En lait conventionnel de plaine, le prix de revient progresse de 14 %, selon l’indicateur Idele publié par le Cniel.
Les indicateurs de coût de production et de prix de revient portant sur l’année 2023, publiés récemment par le Cniel (interprofession laitière), sont en hausse. Pour une exploitation bovin lait de plaine en conventionnel, le coût de production s’élève en moyenne à 615 €/1 000 l et son prix de revient à 485 €/1 000 l soit une hausse de 14 % par rapport à 2022. Pour les exploitations conventionnelles de montagne, ils sont de 762 €/1 000 l et 571 €/1 000 l (+ 12 %). Pour référence, le prix moyen du lait conventionnel à teneurs réelles est actuellement autour de 460 €/1 000
Concernant les exploitations en lait bio de plaine, ils sont de 787 €/1 000 l et 554 €/1 000 l (+ 7 %) et, pour les exploitations bio de montagne, ils sont de 946 €/1 000 l et 682 €/1 000 l (+ 8 %).
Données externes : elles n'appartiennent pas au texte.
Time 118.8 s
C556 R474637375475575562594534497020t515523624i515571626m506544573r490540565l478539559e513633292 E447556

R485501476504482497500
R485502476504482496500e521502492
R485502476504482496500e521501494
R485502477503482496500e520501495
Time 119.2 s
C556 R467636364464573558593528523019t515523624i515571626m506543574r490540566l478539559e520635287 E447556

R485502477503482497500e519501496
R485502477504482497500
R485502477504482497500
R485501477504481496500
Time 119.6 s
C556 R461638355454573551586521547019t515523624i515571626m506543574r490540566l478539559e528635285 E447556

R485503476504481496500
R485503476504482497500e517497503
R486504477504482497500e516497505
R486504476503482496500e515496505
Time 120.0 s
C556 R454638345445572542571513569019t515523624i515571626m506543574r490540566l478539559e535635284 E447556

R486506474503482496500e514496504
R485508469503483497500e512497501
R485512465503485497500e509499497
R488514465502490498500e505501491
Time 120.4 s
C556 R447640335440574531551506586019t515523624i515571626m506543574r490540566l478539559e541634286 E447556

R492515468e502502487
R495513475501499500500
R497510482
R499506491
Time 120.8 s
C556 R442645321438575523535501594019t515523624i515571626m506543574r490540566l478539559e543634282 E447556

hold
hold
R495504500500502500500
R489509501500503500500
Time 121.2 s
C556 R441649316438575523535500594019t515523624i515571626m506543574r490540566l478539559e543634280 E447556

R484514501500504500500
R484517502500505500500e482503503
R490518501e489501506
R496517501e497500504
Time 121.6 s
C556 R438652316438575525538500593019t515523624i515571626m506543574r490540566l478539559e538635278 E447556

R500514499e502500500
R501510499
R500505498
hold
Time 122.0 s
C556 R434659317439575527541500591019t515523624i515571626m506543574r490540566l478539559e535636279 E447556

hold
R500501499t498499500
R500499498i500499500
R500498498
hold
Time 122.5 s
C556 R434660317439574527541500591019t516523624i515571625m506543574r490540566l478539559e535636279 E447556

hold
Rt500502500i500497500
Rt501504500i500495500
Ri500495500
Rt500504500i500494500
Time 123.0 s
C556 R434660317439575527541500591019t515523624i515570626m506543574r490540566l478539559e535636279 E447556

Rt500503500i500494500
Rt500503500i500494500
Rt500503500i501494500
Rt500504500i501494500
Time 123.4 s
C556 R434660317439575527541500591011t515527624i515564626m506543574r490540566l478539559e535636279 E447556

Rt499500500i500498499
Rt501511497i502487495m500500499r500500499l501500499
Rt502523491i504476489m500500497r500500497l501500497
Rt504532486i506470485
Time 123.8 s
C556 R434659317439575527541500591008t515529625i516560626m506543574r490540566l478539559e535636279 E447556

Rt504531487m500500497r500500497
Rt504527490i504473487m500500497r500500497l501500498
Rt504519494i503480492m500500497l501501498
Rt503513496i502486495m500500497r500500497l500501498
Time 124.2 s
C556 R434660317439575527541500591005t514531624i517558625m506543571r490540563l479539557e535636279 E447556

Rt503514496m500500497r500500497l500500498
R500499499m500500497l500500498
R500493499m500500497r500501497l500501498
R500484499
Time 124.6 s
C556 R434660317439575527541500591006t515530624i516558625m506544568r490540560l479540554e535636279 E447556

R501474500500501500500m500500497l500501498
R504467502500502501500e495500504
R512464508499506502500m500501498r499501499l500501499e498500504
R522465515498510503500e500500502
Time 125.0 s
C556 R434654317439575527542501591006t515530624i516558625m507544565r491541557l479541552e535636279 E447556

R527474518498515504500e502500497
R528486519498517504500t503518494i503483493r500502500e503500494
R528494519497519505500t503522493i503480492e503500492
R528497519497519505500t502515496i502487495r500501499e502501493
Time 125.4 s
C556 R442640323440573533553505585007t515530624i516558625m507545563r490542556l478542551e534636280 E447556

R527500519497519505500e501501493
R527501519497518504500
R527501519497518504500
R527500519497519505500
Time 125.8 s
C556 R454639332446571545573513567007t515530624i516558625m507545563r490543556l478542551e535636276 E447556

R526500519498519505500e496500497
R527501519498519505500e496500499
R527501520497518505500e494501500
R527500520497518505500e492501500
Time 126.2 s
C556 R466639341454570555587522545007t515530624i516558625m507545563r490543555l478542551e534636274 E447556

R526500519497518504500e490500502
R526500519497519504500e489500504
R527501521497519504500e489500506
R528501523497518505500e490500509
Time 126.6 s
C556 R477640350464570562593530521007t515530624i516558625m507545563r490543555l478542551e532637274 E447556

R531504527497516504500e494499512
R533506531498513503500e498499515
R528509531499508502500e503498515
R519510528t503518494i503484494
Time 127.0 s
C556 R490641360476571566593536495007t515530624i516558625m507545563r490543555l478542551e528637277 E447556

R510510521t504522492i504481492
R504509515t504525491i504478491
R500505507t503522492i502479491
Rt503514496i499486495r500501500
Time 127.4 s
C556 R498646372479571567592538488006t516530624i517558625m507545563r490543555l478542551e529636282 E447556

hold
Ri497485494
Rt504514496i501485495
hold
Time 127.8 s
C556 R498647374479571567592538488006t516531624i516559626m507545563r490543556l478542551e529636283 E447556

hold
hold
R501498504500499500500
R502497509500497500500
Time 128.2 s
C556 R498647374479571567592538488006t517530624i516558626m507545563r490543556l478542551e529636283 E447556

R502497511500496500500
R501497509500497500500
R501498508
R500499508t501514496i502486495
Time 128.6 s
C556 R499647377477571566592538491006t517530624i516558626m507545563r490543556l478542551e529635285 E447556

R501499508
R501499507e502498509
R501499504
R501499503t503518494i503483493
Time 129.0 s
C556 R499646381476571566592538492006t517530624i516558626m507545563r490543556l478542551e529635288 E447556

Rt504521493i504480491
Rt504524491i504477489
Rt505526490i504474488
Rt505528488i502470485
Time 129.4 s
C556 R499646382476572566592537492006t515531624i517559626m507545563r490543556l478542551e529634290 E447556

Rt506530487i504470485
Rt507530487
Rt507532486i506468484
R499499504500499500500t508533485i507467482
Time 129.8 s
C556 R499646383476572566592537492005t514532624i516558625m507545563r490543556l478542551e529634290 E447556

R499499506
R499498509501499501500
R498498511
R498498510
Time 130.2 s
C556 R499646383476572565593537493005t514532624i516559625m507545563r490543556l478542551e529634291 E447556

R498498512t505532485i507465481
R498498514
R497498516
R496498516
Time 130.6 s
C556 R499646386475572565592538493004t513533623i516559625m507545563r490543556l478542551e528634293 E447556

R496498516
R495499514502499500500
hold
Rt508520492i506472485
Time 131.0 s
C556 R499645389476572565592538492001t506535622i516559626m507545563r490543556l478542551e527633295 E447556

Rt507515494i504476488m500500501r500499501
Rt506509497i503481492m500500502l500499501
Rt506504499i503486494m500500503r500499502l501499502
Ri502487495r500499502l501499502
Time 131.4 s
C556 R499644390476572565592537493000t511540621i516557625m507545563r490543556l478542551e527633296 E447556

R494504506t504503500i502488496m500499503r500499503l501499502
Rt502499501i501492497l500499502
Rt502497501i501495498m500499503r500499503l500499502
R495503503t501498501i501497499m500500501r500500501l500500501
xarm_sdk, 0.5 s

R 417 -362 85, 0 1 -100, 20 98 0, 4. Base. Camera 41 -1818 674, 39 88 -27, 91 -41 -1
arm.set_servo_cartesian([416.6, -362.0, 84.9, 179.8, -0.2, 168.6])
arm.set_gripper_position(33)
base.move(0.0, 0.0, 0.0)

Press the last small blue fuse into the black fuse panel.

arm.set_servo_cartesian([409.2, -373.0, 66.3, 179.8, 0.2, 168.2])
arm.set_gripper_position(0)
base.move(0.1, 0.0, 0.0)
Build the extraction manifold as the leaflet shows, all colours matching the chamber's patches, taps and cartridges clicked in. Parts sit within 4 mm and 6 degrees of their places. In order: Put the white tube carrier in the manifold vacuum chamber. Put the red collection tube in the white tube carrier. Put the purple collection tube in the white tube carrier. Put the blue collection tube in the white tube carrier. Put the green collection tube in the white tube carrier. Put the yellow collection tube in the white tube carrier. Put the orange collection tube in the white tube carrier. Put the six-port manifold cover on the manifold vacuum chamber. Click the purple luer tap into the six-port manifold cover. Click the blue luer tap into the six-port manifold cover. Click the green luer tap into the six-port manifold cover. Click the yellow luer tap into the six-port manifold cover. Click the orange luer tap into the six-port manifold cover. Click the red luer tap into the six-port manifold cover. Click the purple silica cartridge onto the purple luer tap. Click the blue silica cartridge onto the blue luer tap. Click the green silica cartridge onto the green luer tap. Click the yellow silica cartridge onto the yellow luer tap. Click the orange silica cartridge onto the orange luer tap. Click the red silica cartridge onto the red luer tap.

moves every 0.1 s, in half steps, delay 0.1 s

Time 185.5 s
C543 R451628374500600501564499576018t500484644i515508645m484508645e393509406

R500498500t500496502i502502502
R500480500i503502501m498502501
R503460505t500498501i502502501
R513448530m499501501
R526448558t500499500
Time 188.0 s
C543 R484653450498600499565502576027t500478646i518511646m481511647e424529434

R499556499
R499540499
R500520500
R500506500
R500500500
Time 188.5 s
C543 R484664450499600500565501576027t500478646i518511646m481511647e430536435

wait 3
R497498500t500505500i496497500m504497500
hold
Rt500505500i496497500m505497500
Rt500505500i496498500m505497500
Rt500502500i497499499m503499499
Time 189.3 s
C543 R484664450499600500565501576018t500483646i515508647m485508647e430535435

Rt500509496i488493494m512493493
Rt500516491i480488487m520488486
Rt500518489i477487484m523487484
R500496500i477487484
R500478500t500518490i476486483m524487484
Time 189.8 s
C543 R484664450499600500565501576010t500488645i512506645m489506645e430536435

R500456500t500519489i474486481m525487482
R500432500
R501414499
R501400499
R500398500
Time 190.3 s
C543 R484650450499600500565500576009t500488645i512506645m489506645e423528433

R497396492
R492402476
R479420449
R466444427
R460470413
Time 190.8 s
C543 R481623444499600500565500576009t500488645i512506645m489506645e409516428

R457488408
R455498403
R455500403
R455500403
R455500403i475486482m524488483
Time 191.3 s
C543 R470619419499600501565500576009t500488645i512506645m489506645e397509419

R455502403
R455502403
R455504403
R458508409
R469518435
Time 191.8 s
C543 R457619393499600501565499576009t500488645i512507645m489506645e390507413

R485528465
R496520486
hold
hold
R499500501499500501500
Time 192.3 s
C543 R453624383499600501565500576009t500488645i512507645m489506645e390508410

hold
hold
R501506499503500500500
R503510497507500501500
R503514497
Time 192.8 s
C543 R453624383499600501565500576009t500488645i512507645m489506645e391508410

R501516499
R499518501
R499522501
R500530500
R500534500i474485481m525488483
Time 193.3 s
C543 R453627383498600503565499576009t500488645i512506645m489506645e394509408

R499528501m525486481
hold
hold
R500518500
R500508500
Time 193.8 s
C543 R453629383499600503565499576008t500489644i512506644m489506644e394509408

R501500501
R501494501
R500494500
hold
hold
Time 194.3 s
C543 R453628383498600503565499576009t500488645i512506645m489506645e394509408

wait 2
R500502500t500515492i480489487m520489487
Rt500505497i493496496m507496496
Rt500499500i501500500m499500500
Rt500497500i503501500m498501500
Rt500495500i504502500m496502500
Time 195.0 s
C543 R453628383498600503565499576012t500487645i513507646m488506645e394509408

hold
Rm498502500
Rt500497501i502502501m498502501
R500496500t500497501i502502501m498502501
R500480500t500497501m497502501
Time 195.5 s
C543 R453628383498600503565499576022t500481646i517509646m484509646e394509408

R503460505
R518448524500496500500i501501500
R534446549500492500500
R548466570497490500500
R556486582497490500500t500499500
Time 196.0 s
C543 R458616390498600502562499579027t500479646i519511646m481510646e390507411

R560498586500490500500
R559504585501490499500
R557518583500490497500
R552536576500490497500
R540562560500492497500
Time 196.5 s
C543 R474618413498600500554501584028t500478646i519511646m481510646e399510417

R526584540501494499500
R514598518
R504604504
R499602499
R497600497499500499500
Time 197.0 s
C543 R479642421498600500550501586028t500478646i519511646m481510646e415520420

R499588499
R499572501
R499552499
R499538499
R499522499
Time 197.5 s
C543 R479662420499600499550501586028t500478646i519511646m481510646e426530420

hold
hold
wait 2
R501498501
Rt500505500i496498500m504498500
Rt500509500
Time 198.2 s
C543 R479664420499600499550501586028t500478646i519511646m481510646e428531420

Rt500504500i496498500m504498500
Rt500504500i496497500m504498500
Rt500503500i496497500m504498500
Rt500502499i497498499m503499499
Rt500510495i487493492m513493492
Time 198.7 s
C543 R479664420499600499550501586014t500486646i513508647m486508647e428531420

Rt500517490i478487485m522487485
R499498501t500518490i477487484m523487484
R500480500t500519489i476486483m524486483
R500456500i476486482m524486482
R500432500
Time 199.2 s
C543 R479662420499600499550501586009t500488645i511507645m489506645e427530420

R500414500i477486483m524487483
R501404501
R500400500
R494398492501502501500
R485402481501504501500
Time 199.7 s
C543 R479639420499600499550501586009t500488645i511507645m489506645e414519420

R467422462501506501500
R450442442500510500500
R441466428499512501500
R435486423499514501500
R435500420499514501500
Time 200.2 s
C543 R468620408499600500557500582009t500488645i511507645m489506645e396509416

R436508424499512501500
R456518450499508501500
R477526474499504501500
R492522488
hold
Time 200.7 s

Les éleveurs demandaient une mise à jour rapide de l’indicateur, calculé par l’Idele selon une méthode validée par le Cniel, avant les négociations entre les industriels et la grande distribution. « Il faut que les conditions générales de vente qui seront envoyées à partir du 1er novembre prennent en compte ce nouveau coût de production », a affirmé le président de la FNPL (producteurs de lait, FNSEA) Yohann Barbe, à l’occasion de la conférence de presse du syndicat au Space, le 18 septembre.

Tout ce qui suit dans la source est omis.